La promesa de la genómica funcional es generar y sintetizar conocimientos genómicos y proteómicos para comprender las propiedades dinámicas de un organismo. Esto podría proporcionar potencialmente una imagen más completa de cómo el genoma especifica la función en comparación con los estudios de genes individuales. La integración de datos de genómica funcional suele ser parte de los enfoques de biología de sistemas .
La genómica funcional incluye aspectos relacionados con la función del genoma en sí, como la mutación y el polimorfismo (como el análisis de polimorfismos de un solo nucleótido (SNP)), así como la medición de actividades moleculares. Estas últimas comprenden una serie de " ómicas ", como la transcriptómica ( expresión génica ), la proteómica ( producción de proteínas ) y la metabolómica . La genómica funcional utiliza principalmente técnicas multiplex para medir la abundancia de muchos o todos los productos génicos, como los ARNm o las proteínas, dentro de una muestra biológica . Un enfoque de genómica funcional más centrado podría probar la función de todas las variantes de un gen y cuantificar los efectos de los mutantes utilizando la secuenciación como una lectura de la actividad. En conjunto, estas modalidades de medición intentan cuantificar los diversos procesos biológicos y mejorar nuestra comprensión de las funciones e interacciones de los genes y las proteínas.
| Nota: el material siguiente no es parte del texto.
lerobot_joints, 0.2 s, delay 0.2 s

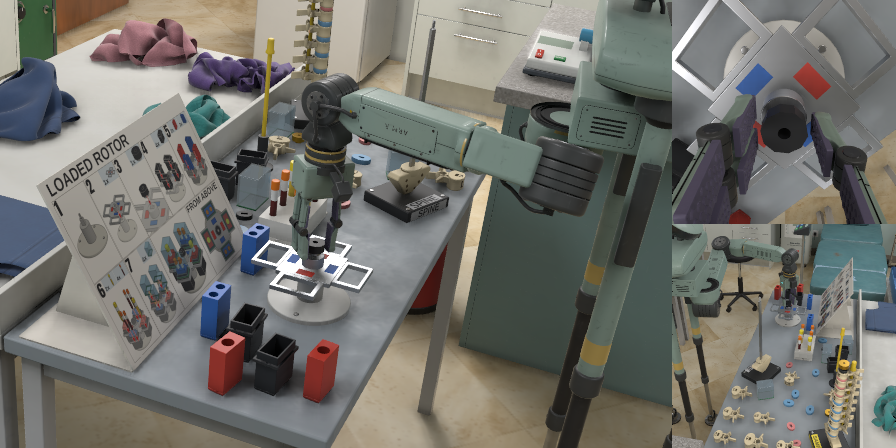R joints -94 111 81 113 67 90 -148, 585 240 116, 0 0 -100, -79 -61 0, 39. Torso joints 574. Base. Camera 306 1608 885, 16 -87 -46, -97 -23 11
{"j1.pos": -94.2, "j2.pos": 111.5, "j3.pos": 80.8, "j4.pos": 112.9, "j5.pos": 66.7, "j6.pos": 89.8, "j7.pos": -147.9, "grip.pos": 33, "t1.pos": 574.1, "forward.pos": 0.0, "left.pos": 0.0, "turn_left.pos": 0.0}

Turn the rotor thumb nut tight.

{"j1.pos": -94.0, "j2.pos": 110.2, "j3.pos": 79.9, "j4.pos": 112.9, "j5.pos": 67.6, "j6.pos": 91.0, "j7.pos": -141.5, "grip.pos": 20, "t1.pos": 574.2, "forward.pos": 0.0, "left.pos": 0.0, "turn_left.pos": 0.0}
La eliminación sistemática de genes por pares o la inhibición de la expresión génica se pueden utilizar para identificar genes con funciones relacionadas, incluso si no interactúan físicamente. La epistasis se refiere al hecho de que los efectos de dos knockouts de genes diferentes pueden no ser aditivos; es decir, el fenotipo que resulta cuando se inhiben dos genes puede ser diferente de la suma de los efectos de knockouts individuales.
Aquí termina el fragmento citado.